You might be running vulnerability scans on a clockwork schedule, your dev team remediating vulnerabilities like a well-oiled machine. But not all vulnerabilities are created equal. We've seen companies that neglected to delete old, unused libraries from their platform over months or even years of development.
Even if these libraries don't pose a security risk, they're still picked up by scan tools, and could be reported as vulnerabilities. If you don't want to end up like this financial services company that thought they had over 700 new vulnerabilities, find out which libraries you're not using and get rid of them!
8. Do you correlate your vulnerabilities?
It can seem next to impossible for your security team to handle the sheer volume of new vulnerabilities generated by automated tool scans. From organising security flaws and prioritising them, to managing false positives, it can get all get overwhelming way too quickly.
Fortunately, there's a solution to this. Application vulnerability correlation (AVC) platforms will aggregate scan results from your tools, organise them according to category, CVE number and severity level, and identify false positives for you. And they do all of this automatically, significantly reducing the workload on security professionals.
9. Are your devs trained in application security?
It's not only important for your developers and architects to be aware of application security concepts and practices, they need to be trained periodically on them, too.

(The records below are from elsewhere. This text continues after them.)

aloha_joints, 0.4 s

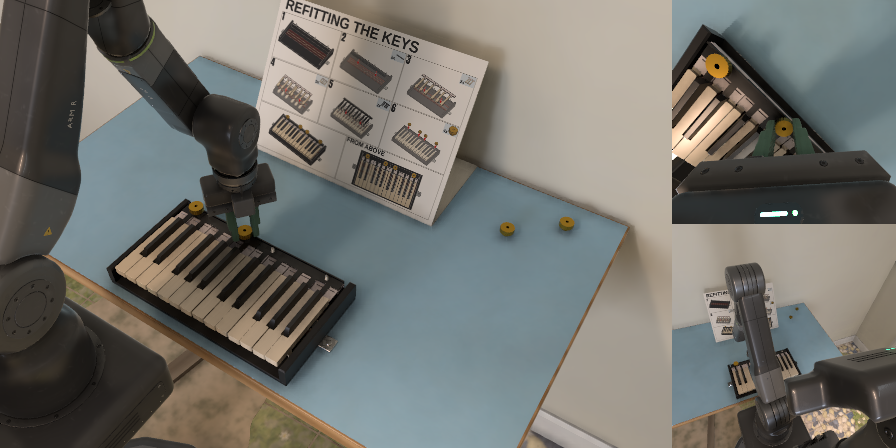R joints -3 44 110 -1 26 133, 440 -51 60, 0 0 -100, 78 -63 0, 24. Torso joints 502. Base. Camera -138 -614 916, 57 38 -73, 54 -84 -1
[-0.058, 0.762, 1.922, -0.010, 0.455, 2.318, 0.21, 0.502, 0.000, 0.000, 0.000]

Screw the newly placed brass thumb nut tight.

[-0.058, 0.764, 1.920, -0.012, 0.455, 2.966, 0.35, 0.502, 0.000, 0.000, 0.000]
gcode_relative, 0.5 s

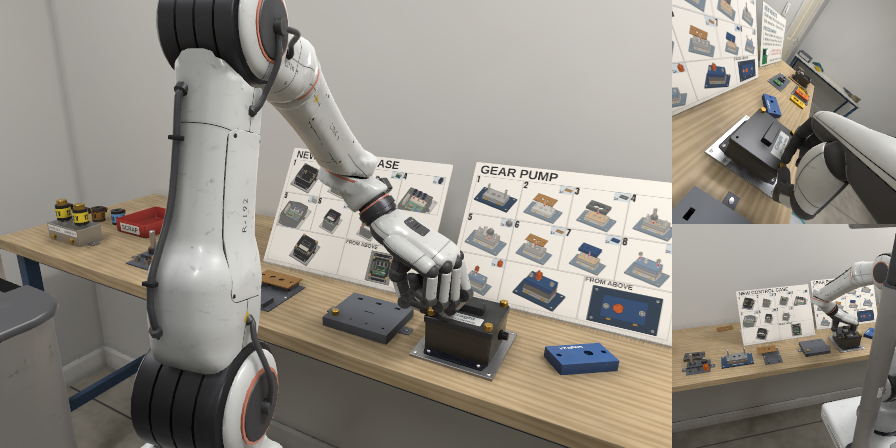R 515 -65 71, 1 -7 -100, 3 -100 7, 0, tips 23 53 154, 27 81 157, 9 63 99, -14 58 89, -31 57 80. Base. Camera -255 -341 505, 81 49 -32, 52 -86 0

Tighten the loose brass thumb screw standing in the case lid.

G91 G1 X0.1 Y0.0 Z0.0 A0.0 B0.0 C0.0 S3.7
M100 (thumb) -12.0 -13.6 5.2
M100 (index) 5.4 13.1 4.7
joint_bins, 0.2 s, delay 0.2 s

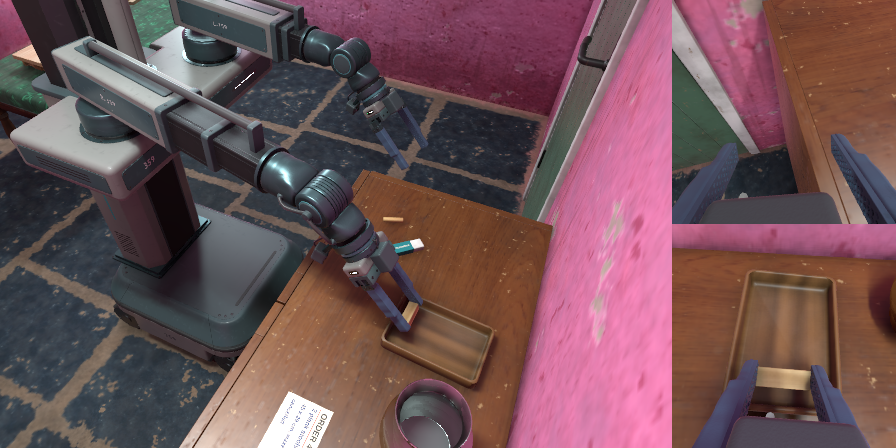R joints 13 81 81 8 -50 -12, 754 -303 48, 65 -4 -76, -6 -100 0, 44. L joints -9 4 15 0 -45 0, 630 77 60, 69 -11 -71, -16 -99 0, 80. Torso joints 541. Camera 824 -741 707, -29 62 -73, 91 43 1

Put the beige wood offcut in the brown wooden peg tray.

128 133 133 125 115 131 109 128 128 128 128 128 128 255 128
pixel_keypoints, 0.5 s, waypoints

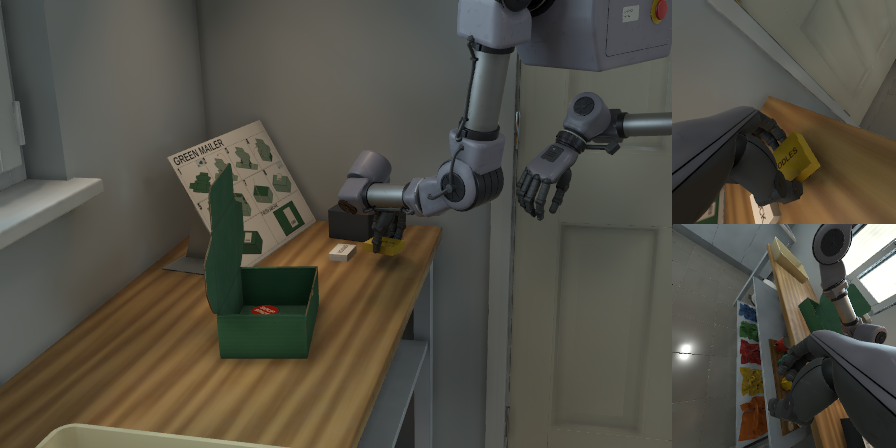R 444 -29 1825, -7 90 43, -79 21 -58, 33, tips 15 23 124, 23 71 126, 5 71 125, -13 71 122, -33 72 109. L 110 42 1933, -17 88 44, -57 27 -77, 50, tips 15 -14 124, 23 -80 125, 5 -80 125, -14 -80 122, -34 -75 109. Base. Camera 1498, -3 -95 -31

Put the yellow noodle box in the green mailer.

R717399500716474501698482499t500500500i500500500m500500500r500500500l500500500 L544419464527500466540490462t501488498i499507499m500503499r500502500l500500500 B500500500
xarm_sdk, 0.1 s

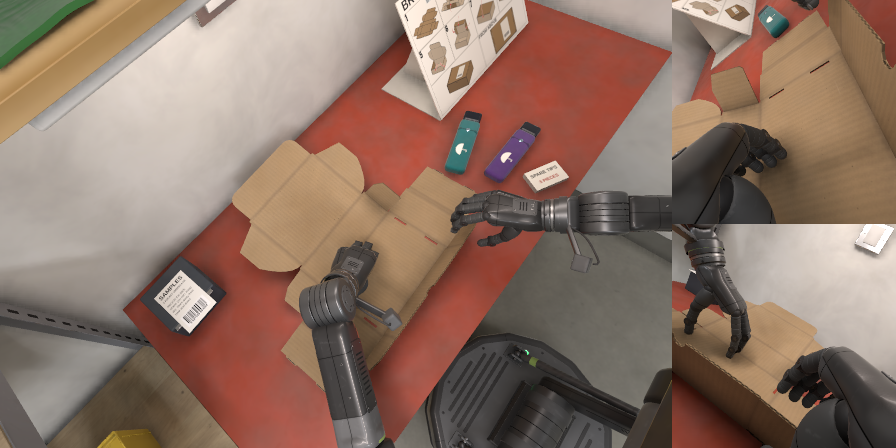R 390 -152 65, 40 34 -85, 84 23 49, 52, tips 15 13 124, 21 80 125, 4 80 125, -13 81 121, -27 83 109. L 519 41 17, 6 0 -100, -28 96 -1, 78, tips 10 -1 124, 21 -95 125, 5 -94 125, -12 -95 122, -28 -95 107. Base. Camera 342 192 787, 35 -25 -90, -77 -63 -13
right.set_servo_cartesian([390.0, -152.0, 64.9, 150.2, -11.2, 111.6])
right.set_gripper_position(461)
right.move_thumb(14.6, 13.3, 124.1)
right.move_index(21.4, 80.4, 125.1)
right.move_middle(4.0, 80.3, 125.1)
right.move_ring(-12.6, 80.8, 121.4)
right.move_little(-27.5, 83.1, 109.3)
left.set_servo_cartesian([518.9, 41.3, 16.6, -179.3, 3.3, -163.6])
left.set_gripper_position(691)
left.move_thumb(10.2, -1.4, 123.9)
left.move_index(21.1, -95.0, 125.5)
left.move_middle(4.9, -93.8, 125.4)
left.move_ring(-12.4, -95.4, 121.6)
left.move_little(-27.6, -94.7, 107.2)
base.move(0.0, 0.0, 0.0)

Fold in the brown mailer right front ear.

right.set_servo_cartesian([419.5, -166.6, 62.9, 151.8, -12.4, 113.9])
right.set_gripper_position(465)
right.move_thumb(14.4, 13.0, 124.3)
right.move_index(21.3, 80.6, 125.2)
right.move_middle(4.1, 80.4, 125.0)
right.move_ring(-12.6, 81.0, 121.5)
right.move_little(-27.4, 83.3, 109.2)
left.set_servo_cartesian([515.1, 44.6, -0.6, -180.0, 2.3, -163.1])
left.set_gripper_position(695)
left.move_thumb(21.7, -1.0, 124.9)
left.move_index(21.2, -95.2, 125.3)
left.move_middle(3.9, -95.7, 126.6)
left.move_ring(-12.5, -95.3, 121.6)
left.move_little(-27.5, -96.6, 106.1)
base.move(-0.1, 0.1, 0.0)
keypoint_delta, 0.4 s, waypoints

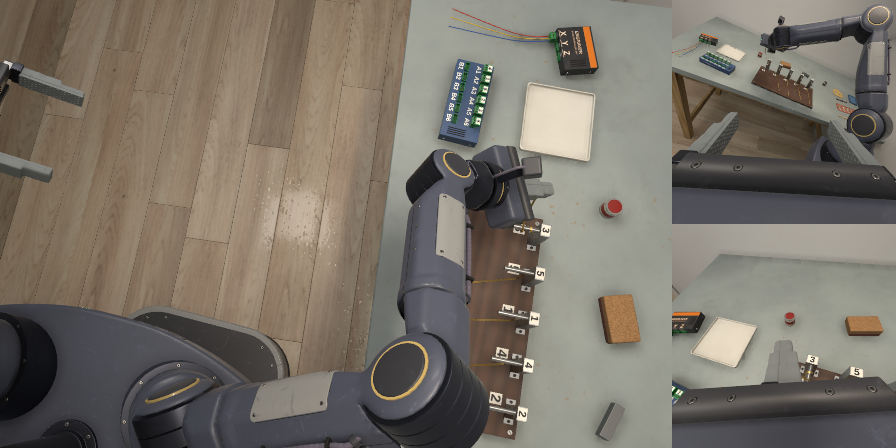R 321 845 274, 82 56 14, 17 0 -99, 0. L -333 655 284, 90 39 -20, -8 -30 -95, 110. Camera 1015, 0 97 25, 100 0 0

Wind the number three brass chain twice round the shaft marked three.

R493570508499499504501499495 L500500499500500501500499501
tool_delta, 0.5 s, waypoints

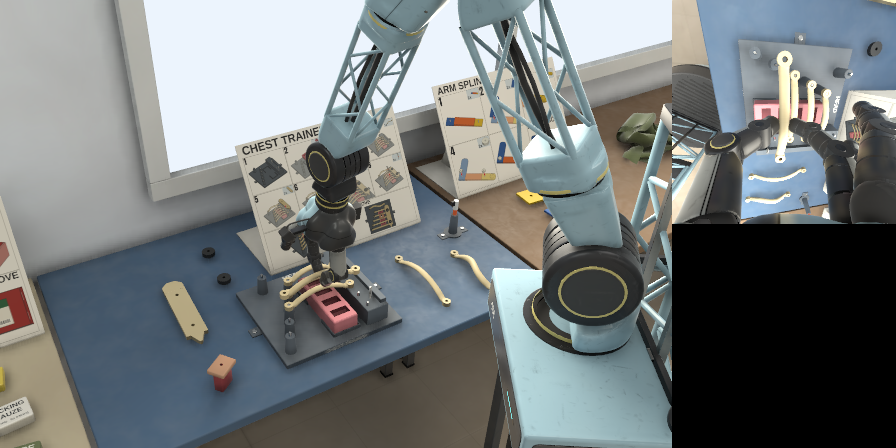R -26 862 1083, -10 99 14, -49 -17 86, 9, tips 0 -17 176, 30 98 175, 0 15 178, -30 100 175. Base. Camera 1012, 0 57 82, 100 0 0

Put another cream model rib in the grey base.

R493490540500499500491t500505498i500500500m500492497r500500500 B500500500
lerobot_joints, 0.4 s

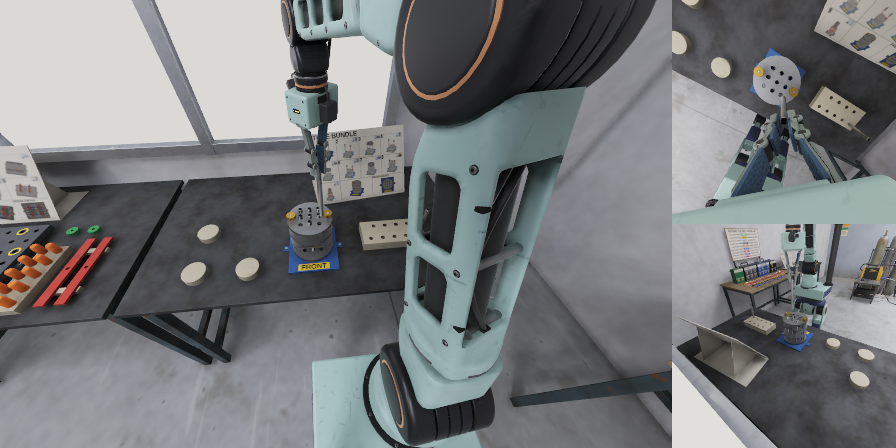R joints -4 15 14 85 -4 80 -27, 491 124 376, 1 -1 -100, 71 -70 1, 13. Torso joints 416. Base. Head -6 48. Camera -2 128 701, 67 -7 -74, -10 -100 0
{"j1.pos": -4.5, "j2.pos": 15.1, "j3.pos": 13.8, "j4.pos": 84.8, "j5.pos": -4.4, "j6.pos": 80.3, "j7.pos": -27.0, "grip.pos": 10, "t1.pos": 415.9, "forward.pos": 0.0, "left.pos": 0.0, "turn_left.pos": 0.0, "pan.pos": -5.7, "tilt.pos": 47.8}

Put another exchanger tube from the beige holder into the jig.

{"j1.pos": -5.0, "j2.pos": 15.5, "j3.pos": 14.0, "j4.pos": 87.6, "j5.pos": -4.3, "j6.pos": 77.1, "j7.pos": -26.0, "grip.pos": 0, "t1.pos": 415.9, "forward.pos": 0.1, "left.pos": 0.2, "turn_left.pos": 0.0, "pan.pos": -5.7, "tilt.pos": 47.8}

Application Security is constantly evolving, with newer attacks and vulnerabilities being identified by researchers and blackhats all over the world. Your developers and architects have to be formally trained on the latest appsec techniques and strategies, either workshop-style or through a series of training capsules.
10. Does your management understand the impact of an application security breach?
One of the worst things that can happen to your company is to have management that does not understand/appreciate the impact of application security breaches. Application Security and Information Security are top-down practices that begin in the boardroom. Management that is not aware or concerned with application security results in a company that would probably end up being a breach statistic.